Родрик молча покачал головой. Желудок уже был полон, но он никак не мог остановиться. Настойку он выпил почти всю, с блаженством ощущая огненные ручейки, бегущие внутри тела.
– Они как люди, – сказала Эирлис, помолчав. – Очень высокие и головы волчьи, и руки в шерсти. Говорить не умеют, рычат, и на человека не нападут, разве только уж совсем голодны. И очень квашеную капусту любят.
– Волки – капусту? – изумился Родрик.
– Я ж сказала – они как люди. За грехи свои страдают.
– И ты сама таких видела?
– Видела. Зим двенадцать или тринадцать назад, много, не могу сосчитать, одна женщина, Бриенна, – её дом тоже за деревней стоит, – на огороде возилась, и увидела песиголовкиню. Та прямо из леса шла. Бриенна в дом забежала и под одеялом схоронилась. А песиголовкиня зашла, принюхалась – и к бочке с капустой. Они, когда капусту видят, словно с ума сходят. Залезла внутрь чуть не до пояса, и давай чавкать. Бриенна тогда топор взяла – и ей по спине. Весь Кадван тогда приходил, смотрел, дивился. И я видела.
– И ты это помнишь? Маленькая, поди, была.
– Кому маленькая, а кому – нет, – хмыкнула Эирлис. – Помнится, я тогда Пеббе во второй раз от ворот поворот дала. Хотел меня четвёртой женой сделать.

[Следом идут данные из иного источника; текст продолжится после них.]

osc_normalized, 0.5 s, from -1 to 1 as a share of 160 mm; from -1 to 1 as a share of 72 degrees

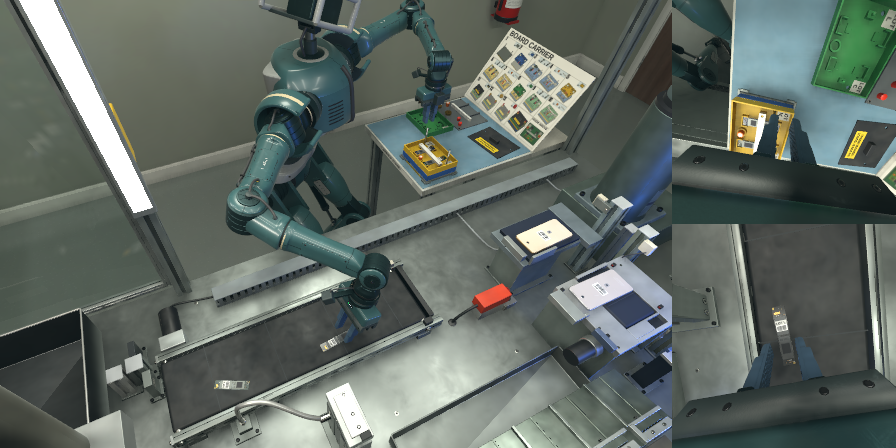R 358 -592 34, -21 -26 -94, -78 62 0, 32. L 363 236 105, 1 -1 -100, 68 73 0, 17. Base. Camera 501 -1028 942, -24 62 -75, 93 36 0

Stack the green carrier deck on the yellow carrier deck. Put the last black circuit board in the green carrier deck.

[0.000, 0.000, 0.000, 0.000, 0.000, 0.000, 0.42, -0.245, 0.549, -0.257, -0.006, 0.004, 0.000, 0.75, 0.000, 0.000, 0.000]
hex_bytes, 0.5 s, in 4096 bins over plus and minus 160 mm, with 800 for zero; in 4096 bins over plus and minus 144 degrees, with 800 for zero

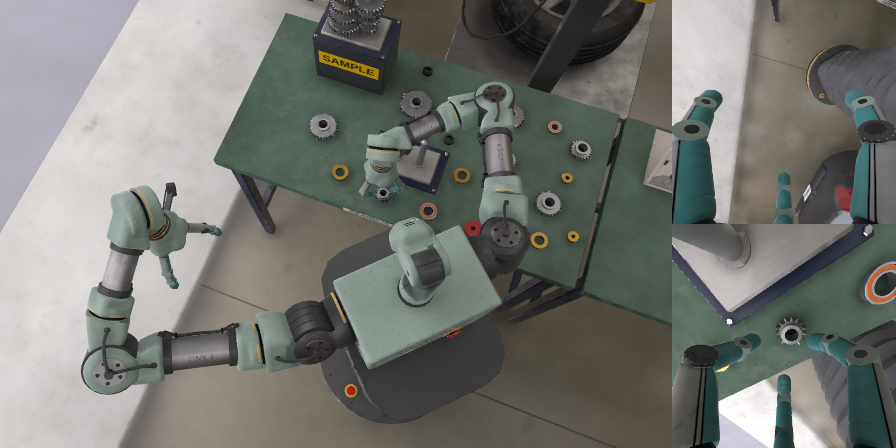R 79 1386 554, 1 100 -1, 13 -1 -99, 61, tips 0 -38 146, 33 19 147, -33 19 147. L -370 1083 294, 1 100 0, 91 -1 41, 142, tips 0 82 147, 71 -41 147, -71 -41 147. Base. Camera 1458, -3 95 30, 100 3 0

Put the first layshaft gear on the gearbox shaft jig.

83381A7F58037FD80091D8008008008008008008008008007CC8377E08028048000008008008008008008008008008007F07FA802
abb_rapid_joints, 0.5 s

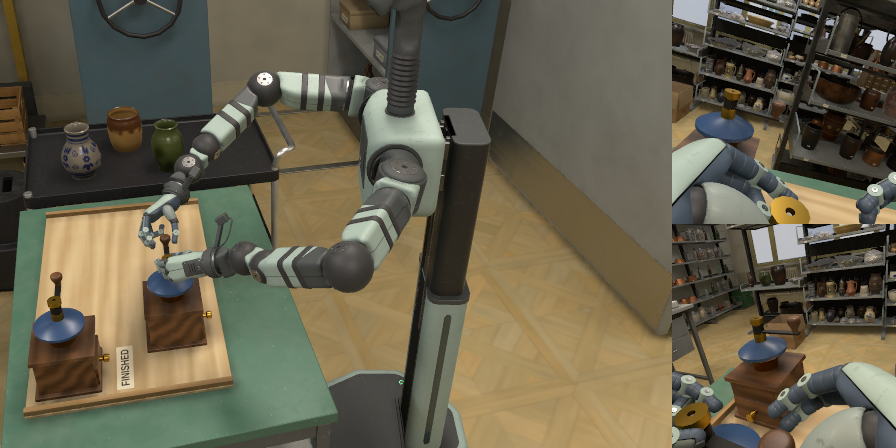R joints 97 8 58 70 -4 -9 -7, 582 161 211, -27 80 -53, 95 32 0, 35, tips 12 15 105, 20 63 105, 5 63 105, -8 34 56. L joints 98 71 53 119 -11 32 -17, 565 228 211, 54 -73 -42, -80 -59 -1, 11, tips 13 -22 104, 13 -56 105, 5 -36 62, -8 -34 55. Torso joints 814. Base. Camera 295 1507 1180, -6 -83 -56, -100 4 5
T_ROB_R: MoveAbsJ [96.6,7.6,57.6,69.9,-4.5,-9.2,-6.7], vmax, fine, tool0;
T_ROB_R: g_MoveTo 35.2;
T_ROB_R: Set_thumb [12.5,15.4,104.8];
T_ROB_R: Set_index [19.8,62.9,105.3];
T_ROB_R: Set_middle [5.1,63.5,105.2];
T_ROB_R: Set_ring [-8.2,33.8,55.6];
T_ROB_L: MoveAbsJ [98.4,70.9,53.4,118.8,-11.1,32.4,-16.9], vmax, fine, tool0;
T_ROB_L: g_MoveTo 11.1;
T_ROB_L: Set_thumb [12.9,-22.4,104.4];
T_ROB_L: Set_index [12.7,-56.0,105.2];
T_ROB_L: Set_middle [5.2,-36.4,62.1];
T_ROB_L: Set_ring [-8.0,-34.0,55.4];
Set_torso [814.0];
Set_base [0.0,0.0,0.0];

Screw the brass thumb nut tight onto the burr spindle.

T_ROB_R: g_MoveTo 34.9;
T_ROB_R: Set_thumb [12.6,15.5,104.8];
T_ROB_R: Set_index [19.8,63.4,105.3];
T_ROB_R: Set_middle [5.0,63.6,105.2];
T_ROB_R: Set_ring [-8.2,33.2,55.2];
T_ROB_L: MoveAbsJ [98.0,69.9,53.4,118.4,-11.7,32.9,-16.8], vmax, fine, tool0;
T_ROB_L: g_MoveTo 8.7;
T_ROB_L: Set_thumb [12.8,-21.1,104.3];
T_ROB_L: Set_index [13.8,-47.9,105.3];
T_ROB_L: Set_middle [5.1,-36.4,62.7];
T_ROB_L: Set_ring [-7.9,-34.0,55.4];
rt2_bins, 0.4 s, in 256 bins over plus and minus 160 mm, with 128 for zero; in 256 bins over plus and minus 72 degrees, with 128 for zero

– Погоди. – Язык понемногу начал заплетаться. – Как такое может быть? Двенадцать зим назад? Сколько ж тебе лет?
Эирлис пожала плечами.
– Лет? Не знаю. – Она удручённо выставила перед собой ладони с растопыренными пальцами. – Это – десять, я знаю, и ещё немного больше знаю. Но мне много, много раз по десять.
– Что за чушь! – У Родрика шумело в голове. – Ничего не понимаю.
Девушка встрепенулась.
– Потому что тебе отдохнуть надо. – Она вскочила из-за стола. – Ложись, я тебе на топчане постелила. Как проснёшься, к преподобному пойдём, он велел к ночи прийти.
Родрик кивнул и повалился на тюфяк, показавшийся ему восхитительно мягким.
* * *
Темнело здесь очень быстро.
Они шли долго, дольше, чем от Кадвана до хижины. Сначала той же дорогой спустились с пригорка, но не доходя до селения Эирлис свернула в сторону: вдоль крепостной стены бежала узенькая тропка. Слева – брёвна, справа – рукотворный овражек, захламлённый ветками, прошлогодней листвой и всяческим мусором.
Родрик плёлся сзади, то и дело норовя свалиться в ров: голова зверски болела, а глотка отчаянно требовала холодного пива. Тот напиток – Эирлис назвала его «туйон», – был горьким, как полынь, и очень крепким, но пился необычайно легко, чему Родрик сейчас был уже не рад. Ноги заплетались, а язык категорически отказывался внятно произнести хотя бы один из тысячи вопросов, которые ещё недавно требовали немедленного ответа.
– Сколько я спал? – только и сумел выдавить он.
– Вечер, да ночь, да ещё полдня.
– Как это?!
– Не сердись. Сигерд велел тебе сон-травы в еду добавить, чтоб отдохнул. Да и выпил ты немало.
Крепостная стена внезапно закончилась, и они вышли на обширную поляну.
– Что это?
Шагах в пятидесяти от селения спиной к лесу стоял сруб, вросший в землю покатой крышей, с целой поленницей дров рядом. Из дыры наверху вился тёмный дымок; корчась, он рисовал причудливые узоры на лице огромной луны.
– Это – дом очищения.
– Баня, что ль?.. – Такие были едва ли не в каждой деревне, в том числе в Бреотигерне, топившиеся по-чёрному, с чугунными котлами, вмазанными в каменную кладку.
Эирлис строго на него глянула. Было забавно наблюдать на её полудетской мордашке такое выражение, будто она воспитывала младшего брата.
– А в твоих краях разве не так? Пойдём.
Родрик пожал плечами. Вил поймёт этих блаженных. Ну и ладно: если для того, чтобы очиститься от-того-не-знаю-чего, надо помыться, то он только этому рад. Его дважды вымокшая в болоте одежда смердела как дохлая лягушка, и Родрик подозревал, что от него самого запашок шёл не слаще.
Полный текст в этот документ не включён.